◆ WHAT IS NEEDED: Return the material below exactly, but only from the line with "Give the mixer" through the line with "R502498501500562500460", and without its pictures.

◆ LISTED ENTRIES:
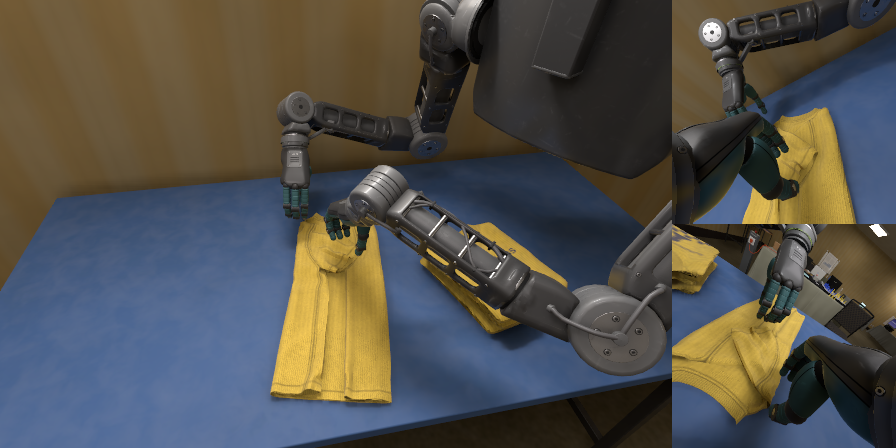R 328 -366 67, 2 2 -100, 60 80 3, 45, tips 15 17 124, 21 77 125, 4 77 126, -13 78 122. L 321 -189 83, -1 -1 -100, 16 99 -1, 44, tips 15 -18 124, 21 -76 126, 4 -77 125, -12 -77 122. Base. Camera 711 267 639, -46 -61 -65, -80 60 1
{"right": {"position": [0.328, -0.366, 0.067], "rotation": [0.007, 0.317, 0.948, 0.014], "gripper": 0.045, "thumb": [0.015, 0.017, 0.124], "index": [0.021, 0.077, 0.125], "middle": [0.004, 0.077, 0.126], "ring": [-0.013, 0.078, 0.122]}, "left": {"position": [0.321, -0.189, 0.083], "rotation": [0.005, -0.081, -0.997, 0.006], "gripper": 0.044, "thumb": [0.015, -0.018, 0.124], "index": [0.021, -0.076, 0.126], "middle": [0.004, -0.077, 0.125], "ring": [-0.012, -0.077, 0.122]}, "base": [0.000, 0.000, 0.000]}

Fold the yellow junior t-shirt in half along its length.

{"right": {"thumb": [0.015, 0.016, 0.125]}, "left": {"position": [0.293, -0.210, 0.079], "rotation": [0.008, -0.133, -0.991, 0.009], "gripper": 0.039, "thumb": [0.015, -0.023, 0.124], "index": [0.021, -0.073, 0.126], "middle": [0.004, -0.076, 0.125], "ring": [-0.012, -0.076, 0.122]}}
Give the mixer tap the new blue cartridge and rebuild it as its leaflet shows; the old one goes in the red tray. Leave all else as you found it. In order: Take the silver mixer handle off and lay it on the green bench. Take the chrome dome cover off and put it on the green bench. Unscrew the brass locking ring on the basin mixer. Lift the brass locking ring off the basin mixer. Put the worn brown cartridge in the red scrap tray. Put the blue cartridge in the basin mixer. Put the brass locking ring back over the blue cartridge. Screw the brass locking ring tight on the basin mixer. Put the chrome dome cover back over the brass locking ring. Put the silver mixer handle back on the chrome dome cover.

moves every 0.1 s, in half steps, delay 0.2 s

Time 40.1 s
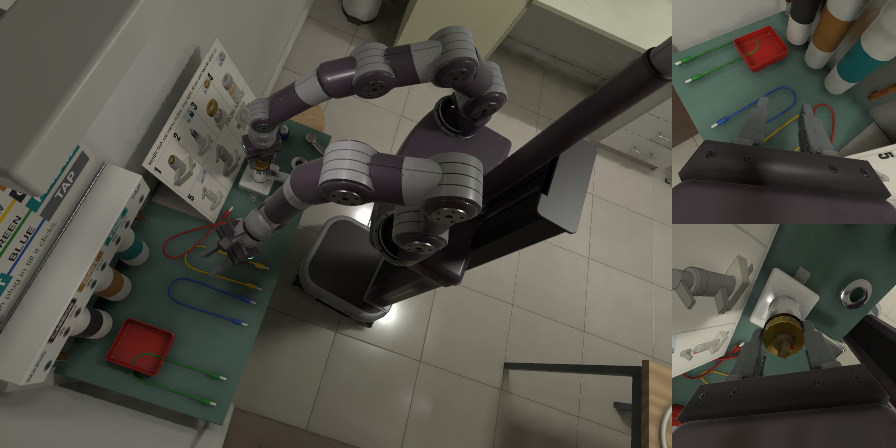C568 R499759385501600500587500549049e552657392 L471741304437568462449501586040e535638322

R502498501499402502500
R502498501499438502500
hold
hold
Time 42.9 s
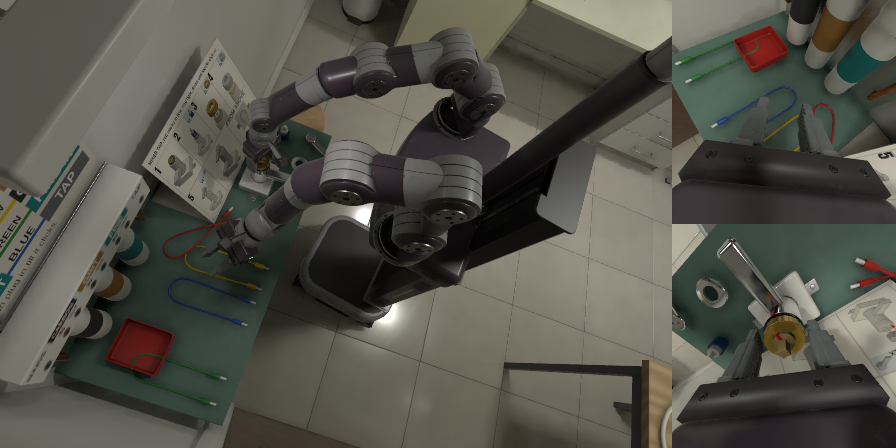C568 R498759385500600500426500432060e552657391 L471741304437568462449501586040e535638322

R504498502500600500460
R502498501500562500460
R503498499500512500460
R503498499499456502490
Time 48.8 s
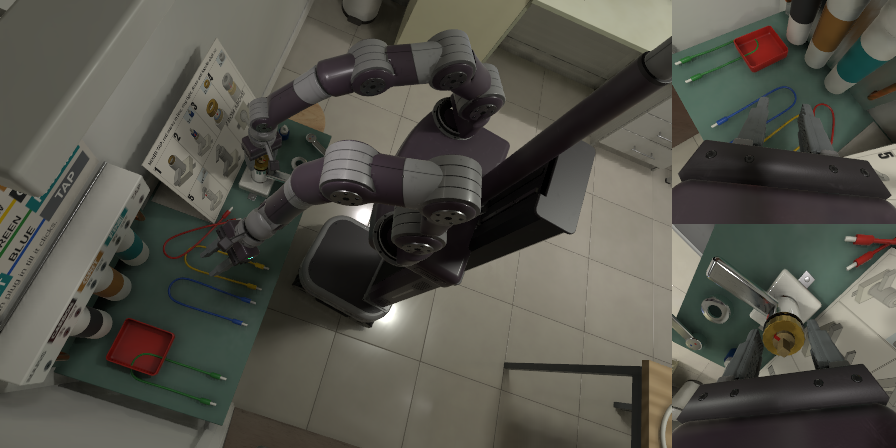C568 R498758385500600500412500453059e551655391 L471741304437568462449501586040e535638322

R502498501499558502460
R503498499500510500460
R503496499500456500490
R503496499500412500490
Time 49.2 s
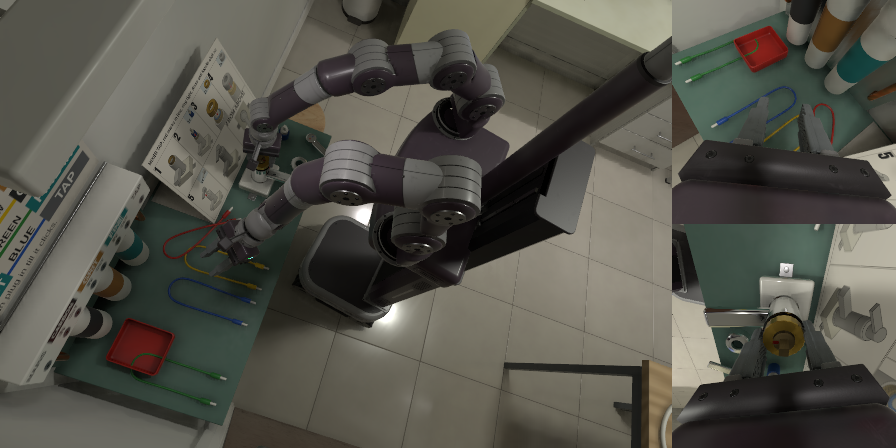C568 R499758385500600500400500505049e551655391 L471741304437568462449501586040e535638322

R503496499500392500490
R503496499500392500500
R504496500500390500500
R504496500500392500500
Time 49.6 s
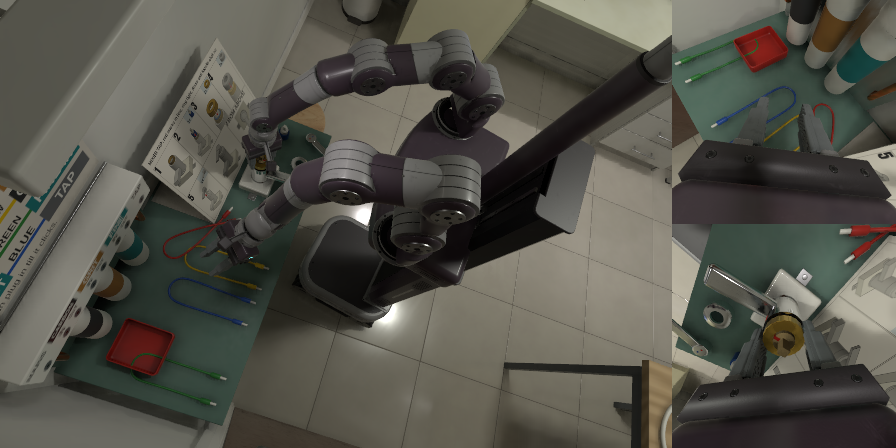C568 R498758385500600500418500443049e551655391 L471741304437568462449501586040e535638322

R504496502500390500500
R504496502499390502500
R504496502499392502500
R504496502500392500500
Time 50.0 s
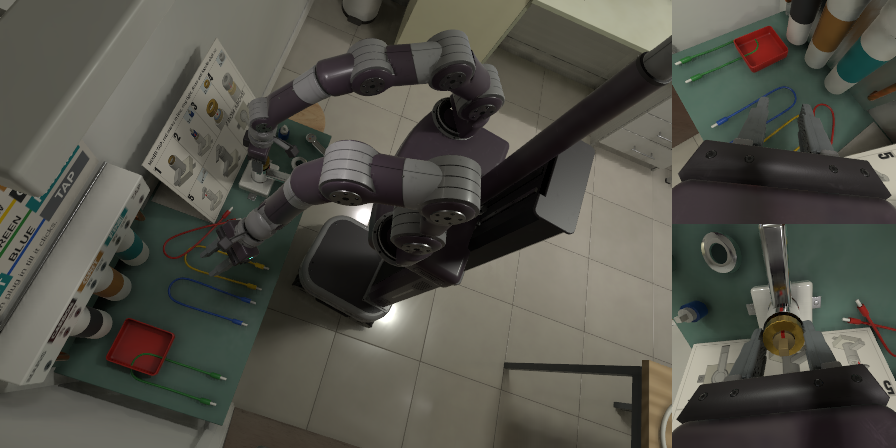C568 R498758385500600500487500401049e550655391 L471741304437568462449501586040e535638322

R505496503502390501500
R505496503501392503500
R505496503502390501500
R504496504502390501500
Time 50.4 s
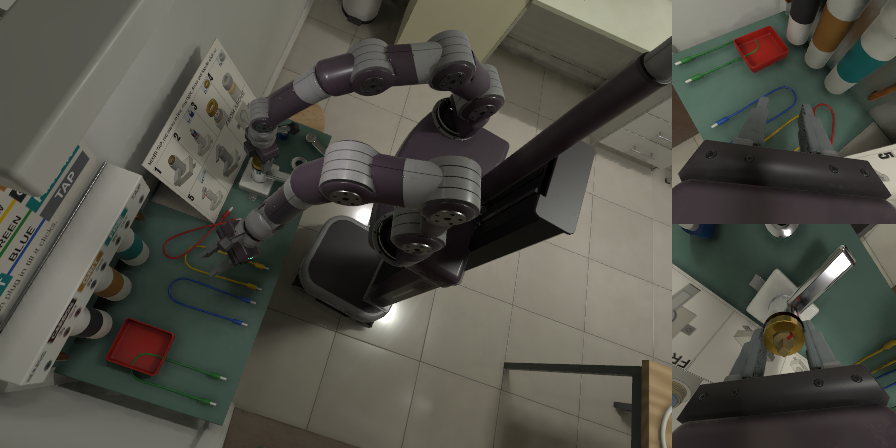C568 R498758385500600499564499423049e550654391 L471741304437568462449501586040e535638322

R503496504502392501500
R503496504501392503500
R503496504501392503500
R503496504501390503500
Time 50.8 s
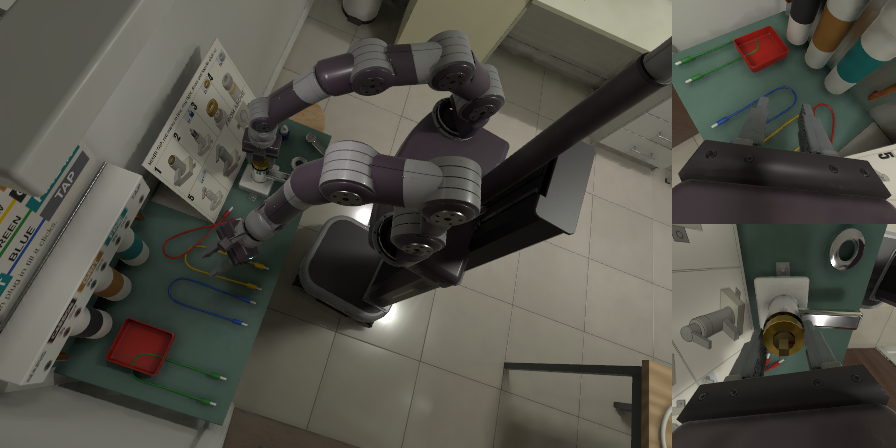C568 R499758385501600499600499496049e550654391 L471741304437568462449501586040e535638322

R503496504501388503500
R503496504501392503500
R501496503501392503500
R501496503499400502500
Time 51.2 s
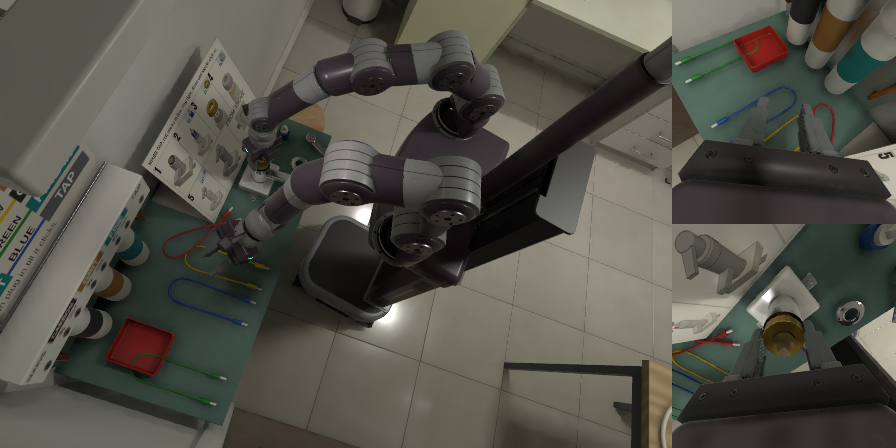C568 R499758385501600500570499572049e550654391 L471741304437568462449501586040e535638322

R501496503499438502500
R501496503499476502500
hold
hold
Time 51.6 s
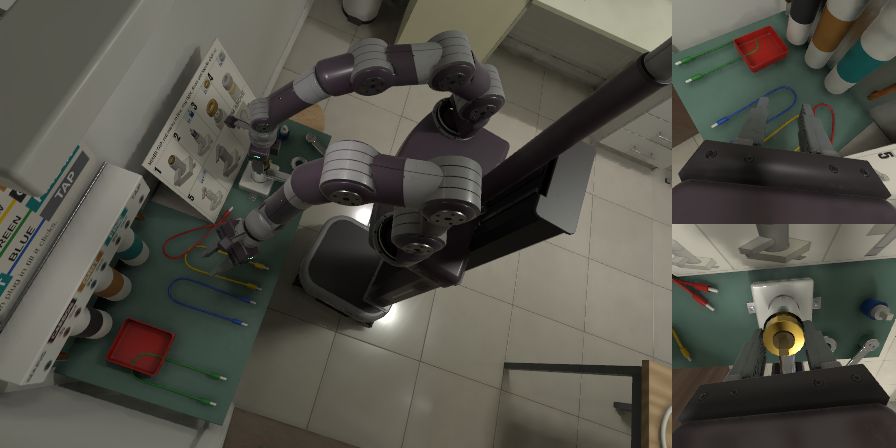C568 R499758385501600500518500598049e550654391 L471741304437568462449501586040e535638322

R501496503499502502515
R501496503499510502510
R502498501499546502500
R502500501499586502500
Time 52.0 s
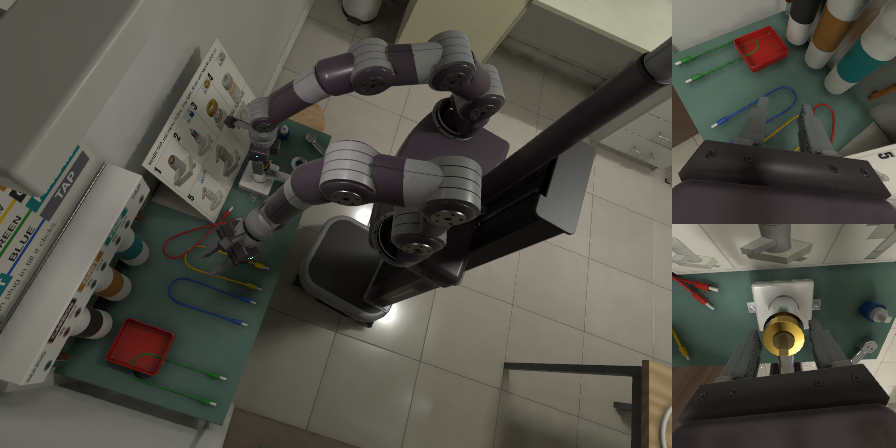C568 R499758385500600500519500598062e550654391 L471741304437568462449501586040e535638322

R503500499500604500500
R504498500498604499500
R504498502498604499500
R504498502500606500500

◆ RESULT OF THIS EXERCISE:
Give the mixer tap the new blue cartridge and rebuild it as its leaflet shows; the old one goes in the red tray. Leave all else as you found it. In order: Take the silver mixer handle off and lay it on the green bench. Take the chrome dome cover off and put it on the green bench. Unscrew the brass locking ring on the basin mixer. Lift the brass locking ring off the basin mixer. Put the worn brown cartridge in the red scrap tray. Put the blue cartridge in the basin mixer. Put the brass locking ring back over the blue cartridge. Screw the brass locking ring tight on the basin mixer. Put the chrome dome cover back over the brass locking ring. Put the silver mixer handle back on the chrome dome cover.

moves every 0.1 s, in half steps, delay 0.2 s

Time 40.1 s
C568 R499759385501600500587500549049e552657392 L471741304437568462449501586040e535638322

R502498501499402502500
R502498501499438502500
hold
hold
Time 42.9 s
C568 R498759385500600500426500432060e552657391 L471741304437568462449501586040e535638322

R504498502500600500460
R502498501500562500460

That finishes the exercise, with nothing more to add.